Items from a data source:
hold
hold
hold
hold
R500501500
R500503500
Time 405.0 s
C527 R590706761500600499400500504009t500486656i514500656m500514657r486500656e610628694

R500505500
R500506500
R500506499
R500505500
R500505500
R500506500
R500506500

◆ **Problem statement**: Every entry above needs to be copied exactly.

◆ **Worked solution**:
hold
hold
hold
hold
R500501500
R500503500
Time 405.0 s
C527 R590706761500600499400500504009t500486656i514500656m500514657r486500656e610628694

R500505500
R500506500
R500506499
R500505500
R500505500
R500506500
R500506500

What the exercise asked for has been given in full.